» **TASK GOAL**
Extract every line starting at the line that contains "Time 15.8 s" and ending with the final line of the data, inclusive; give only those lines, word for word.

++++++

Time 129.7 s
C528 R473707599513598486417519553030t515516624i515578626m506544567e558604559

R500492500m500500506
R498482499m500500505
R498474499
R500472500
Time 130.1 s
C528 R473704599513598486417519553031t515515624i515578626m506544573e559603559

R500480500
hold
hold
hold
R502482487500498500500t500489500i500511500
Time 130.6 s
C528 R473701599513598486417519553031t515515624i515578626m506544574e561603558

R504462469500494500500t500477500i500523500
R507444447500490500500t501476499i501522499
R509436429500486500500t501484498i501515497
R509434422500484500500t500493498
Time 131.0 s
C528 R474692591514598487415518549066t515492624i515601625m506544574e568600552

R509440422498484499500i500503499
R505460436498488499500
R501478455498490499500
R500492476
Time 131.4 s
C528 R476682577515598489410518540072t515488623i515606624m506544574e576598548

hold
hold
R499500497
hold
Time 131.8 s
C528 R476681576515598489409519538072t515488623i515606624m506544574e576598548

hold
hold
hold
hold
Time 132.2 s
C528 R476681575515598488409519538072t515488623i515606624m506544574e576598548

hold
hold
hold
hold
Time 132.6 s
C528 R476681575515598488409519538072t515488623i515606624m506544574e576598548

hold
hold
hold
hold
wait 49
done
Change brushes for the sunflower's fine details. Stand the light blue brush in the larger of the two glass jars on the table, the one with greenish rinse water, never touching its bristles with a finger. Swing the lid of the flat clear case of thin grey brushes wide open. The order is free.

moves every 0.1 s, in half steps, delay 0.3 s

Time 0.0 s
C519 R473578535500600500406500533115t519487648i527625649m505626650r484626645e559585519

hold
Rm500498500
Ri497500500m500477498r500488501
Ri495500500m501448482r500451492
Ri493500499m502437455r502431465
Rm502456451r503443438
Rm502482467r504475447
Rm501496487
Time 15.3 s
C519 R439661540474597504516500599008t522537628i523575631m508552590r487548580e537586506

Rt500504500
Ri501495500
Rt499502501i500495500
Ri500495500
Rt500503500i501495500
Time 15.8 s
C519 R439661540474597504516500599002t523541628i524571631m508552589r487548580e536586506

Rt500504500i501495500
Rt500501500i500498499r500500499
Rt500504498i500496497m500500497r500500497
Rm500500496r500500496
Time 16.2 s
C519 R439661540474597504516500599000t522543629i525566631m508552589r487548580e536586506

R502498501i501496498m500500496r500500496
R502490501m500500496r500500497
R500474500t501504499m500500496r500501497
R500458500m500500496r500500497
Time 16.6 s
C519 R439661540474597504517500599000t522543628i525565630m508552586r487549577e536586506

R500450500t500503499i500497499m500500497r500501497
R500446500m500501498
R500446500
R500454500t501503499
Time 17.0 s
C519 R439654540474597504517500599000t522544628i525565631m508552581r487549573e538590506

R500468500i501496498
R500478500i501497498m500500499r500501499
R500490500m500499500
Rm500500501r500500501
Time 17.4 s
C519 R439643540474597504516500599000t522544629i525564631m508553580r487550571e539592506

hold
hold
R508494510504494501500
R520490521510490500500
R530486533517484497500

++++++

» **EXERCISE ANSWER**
Time 15.8 s
C519 R439661540474597504516500599002t523541628i524571631m508552589r487548580e536586506

Rt500504500i501495500
Rt500501500i500498499r500500499
Rt500504498i500496497m500500497r500500497
Rm500500496r500500496
Time 16.2 s
C519 R439661540474597504516500599000t522543629i525566631m508552589r487548580e536586506

R502498501i501496498m500500496r500500496
R502490501m500500496r500500497
R500474500t501504499m500500496r500501497
R500458500m500500496r500500497
Time 16.6 s
C519 R439661540474597504517500599000t522543628i525565630m508552586r487549577e536586506

R500450500t500503499i500497499m500500497r500501497
R500446500m500501498
R500446500
R500454500t501503499
Time 17.0 s
C519 R439654540474597504517500599000t522544628i525565631m508552581r487549573e538590506

R500468500i501496498
R500478500i501497498m500500499r500501499
R500490500m500499500
Rm500500501r500500501
Time 17.4 s
C519 R439643540474597504516500599000t522544629i525564631m508553580r487550571e539592506

hold
hold
R508494510504494501500
R520490521510490500500
R530486533517484497500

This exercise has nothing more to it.